Big Data Analysis Enabler(BDAE) enables parallel processing of various AI-related R and Python modules without data movement based on Oracle Instance(s). Because it implements the Oracle Data Cartridge Interface, it is not limited to a specific schema and supports Dynamic SQL.
(contact : gracesjy@naver.com)

This is built on Oracle In-Database technology and has platform features that enable Oracle Database to be used not only as a simple storage for general AI tasks, but also as a non-stop operating environment without the overhead of data movement during learning and inference.

Oracle_In_Database

Below Image shows the operating location of BDAE in the form of Oracle In-Database. Parallel distributed processing is a feature of Oracle In-Database, and analysts do not need to consider it in their modules, which increases the reusability of logic. In addition, the fact that it can be integrated with various analysis engines can be seen as an advantage of BDAE.

BDAE_SW_Arch01

This can improve performance by reducing the number of DB calls while writing backend programs in Python and R.
Note)

  1. BDAE was developed with inspiration from Oracle R Enterprise and was created solely using Oracle manuals. However, it took a lot of time to develop through trial and error due to the lack of examples.
  2. BDAE enables your Python/R modules to run with parallelism like Oracle R Enterprise.
  3. But, BDAE has no alogithm unlike Oracle R Enterprise, just tool for AI (Machine Learning).
    Algorithms are not included because they are constantly evolving and changing. This is also because analysts can do better.
  4. Embedded Python/R execution provides some of the most significant advantages of using BDAE. Using embedded Python/R execution,
    you can store and run Python/R scripts in the database through either an Python/R interface or a SQL interface or both.
    You can use the results of Python/R scripts in SQL-enabled tools for structured data, Python/R objects, and images.

📌 BDAE Table Functions

BDAE has special SQL statements related to Oracle In-Database and provides table functions for four types of analysis for Python and R respectively. The function names were intentionally designed to be similar to those in Oracle R Enterprise, as a tribute to the inspiration they provided. Of course, the names themselves are not fixed and can be changed if needed.

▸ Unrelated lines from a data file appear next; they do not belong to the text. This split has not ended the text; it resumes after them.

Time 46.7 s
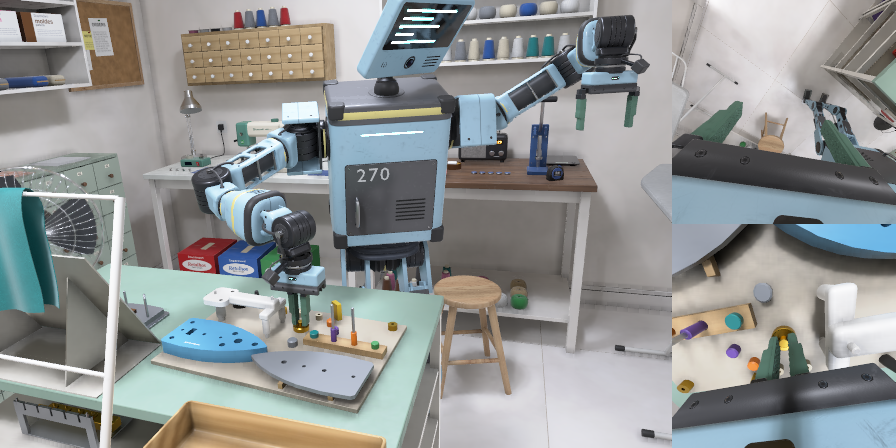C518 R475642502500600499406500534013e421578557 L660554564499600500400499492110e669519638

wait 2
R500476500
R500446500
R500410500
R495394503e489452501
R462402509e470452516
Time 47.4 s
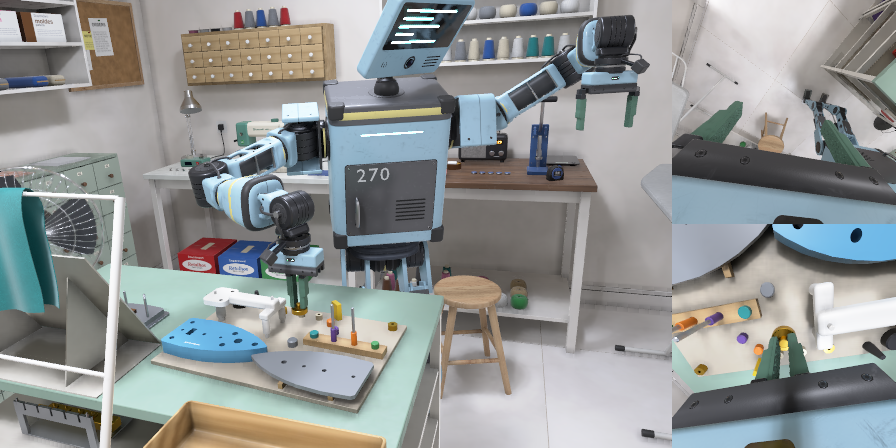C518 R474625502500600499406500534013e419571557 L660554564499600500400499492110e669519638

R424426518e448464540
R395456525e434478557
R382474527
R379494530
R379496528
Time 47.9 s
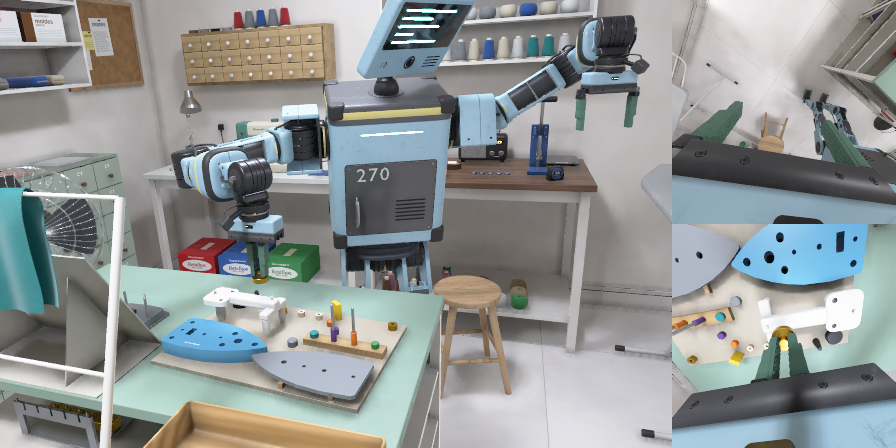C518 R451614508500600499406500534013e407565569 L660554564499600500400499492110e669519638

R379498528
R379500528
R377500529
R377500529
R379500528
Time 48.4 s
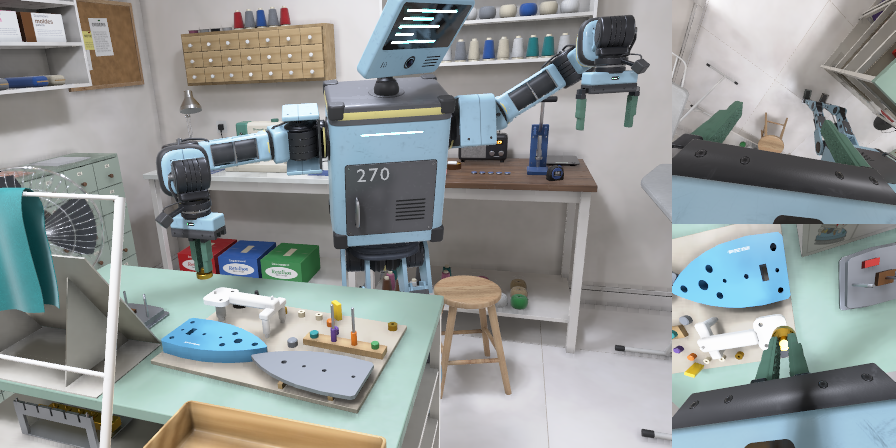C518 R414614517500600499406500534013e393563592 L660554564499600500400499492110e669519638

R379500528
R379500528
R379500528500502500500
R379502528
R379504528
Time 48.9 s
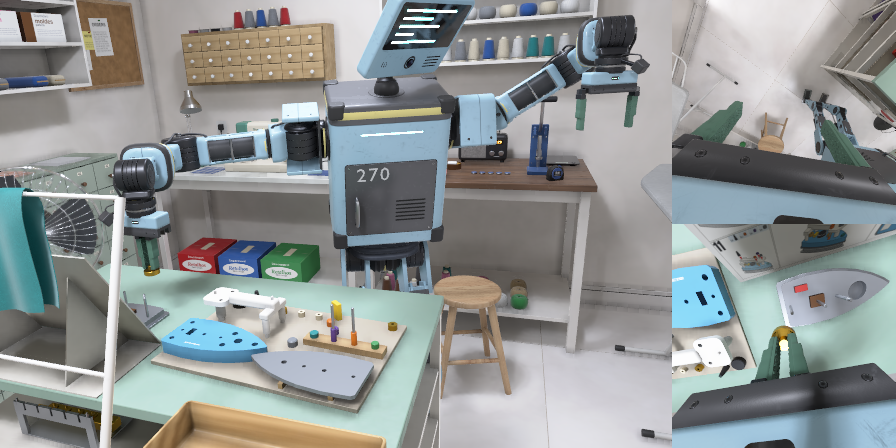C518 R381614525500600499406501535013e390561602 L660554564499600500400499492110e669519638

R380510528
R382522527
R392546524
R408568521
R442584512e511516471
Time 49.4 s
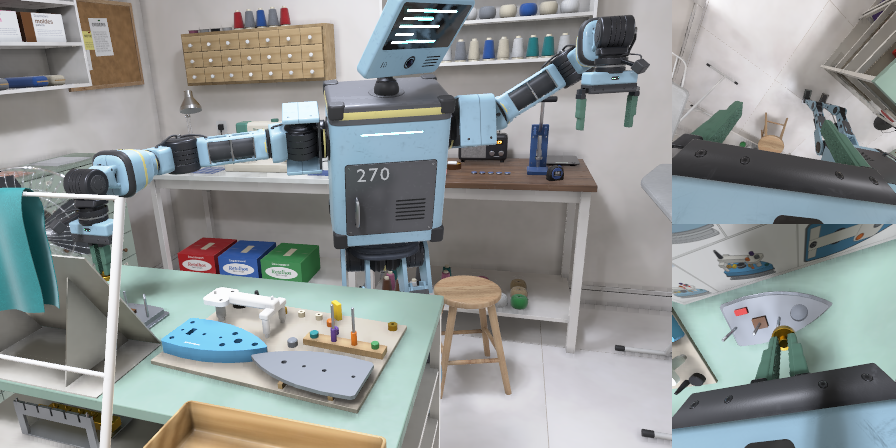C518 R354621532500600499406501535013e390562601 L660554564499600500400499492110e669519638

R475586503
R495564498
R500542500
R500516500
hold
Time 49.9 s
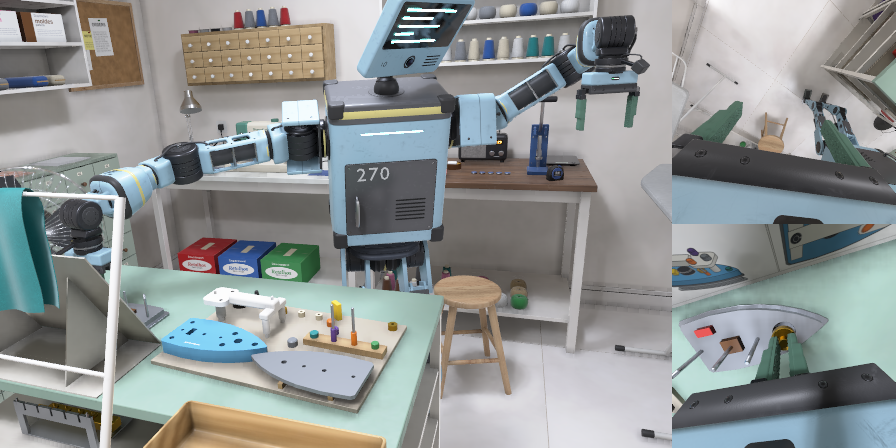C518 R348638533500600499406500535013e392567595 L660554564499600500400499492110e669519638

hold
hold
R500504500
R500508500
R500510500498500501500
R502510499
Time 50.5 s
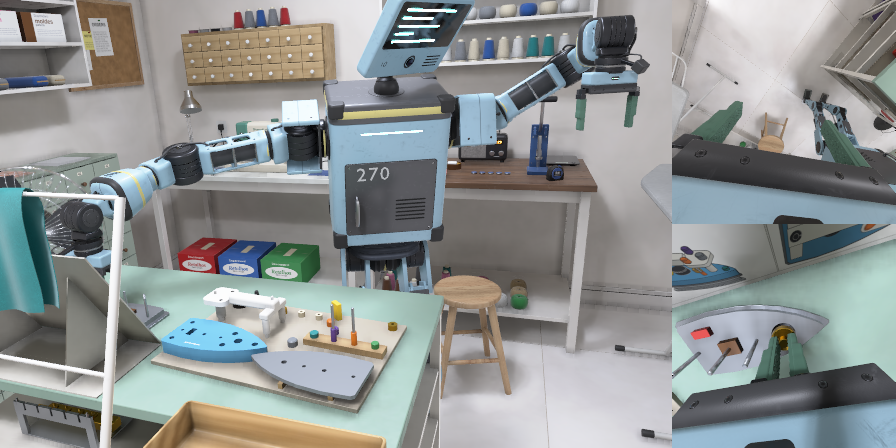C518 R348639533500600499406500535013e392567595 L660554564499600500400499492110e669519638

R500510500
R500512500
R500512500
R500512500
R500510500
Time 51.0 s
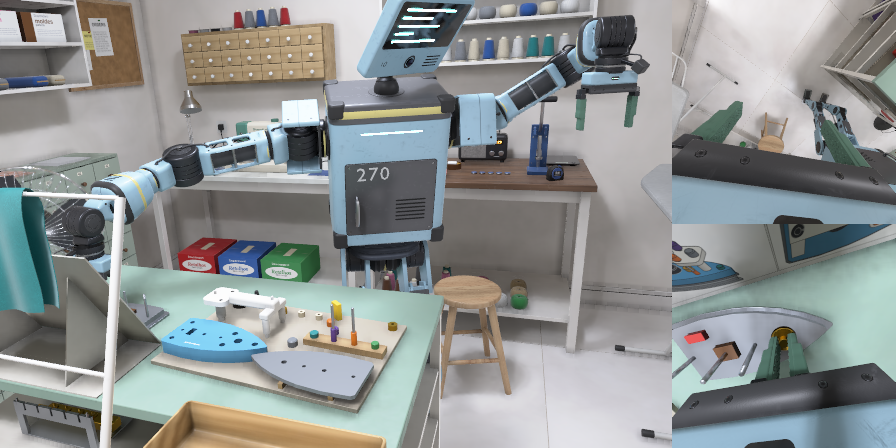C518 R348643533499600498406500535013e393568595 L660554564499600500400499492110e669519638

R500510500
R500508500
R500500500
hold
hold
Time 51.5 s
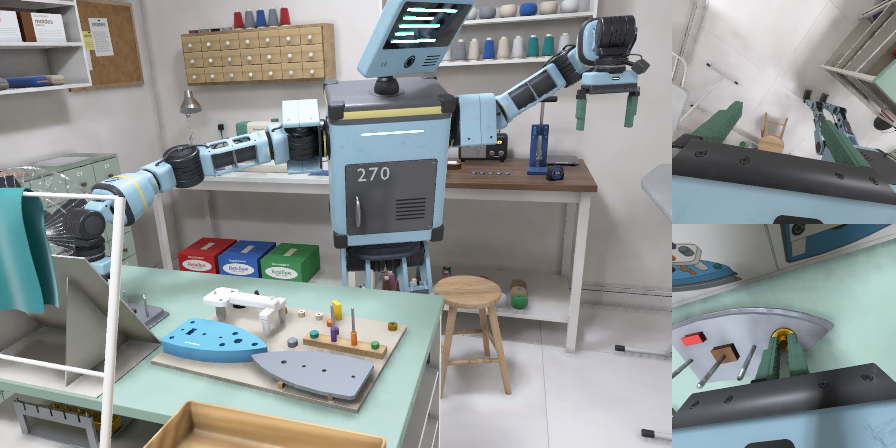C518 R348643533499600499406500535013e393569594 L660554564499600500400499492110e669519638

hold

  1. apEval(SQL_args, SQL_output, PythonModuleName:start_function)
  2. apTableEval(SQL_input, SQL_args, SQL_output, PythonModuleName:start_function)
  3. apRowEval(SQL_input, SQL_args, SQL_output, No_of_Rows, PythonModuleName:start_function)
  4. apGroupEval(SQL_input, SQL_args, SQL_output, GroupColumns, PythonModuleName:start_function)
  5. asEval(SQL_args, SQL_output, R_script_name)
  6. asTableEval(SQL_input, SQL_args, SQL_output, R_script_name)
  7. asRowEval(SQL_input, SQL_args, SQL_output, No_of_Rows, R_script_name)
  8. asGroupEval(SQL_input, SQL_args, SQL_output, GroupColumns, R_script_name)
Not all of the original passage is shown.